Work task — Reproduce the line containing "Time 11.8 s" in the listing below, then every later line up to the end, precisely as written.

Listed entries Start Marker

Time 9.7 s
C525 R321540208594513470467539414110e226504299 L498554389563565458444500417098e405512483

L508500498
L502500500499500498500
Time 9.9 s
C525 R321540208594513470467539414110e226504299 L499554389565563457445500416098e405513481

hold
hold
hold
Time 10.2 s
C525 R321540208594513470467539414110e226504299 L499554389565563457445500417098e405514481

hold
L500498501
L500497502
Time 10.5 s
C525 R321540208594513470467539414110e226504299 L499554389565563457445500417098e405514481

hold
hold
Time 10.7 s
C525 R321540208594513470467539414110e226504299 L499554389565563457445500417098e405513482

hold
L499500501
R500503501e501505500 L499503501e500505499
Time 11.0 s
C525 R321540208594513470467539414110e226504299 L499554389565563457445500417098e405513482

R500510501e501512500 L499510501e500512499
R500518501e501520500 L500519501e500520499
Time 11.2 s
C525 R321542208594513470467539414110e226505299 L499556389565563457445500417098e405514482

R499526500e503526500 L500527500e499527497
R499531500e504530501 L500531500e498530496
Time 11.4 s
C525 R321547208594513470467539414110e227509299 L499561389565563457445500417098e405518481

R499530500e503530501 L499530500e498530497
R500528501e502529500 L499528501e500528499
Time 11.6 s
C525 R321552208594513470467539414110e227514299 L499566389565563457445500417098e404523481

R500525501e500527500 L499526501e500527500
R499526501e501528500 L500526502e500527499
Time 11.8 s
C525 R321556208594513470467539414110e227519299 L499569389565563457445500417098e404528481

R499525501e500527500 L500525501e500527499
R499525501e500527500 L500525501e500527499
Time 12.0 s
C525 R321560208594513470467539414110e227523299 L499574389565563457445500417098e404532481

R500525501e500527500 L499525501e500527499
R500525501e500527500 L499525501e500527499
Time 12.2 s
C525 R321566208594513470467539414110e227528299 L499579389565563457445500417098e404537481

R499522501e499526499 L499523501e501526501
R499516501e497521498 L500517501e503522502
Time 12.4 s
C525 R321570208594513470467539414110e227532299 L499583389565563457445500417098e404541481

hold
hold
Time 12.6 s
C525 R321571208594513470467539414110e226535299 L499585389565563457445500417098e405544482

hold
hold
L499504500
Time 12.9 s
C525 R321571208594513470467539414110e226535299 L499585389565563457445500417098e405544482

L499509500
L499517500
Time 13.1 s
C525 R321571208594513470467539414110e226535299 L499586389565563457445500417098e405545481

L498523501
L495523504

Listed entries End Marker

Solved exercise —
Time 11.8 s
C525 R321556208594513470467539414110e227519299 L499569389565563457445500417098e404528481

R499525501e500527500 L500525501e500527499
R499525501e500527500 L500525501e500527499
Time 12.0 s
C525 R321560208594513470467539414110e227523299 L499574389565563457445500417098e404532481

R500525501e500527500 L499525501e500527499
R500525501e500527500 L499525501e500527499
Time 12.2 s
C525 R321566208594513470467539414110e227528299 L499579389565563457445500417098e404537481

R499522501e499526499 L499523501e501526501
R499516501e497521498 L500517501e503522502
Time 12.4 s
C525 R321570208594513470467539414110e227532299 L499583389565563457445500417098e404541481

hold
hold
Time 12.6 s
C525 R321571208594513470467539414110e226535299 L499585389565563457445500417098e405544482

hold
hold
L499504500
Time 12.9 s
C525 R321571208594513470467539414110e226535299 L499585389565563457445500417098e405544482

L499509500
L499517500
Time 13.1 s
C525 R321571208594513470467539414110e226535299 L499586389565563457445500417098e405545481

L498523501
L495523504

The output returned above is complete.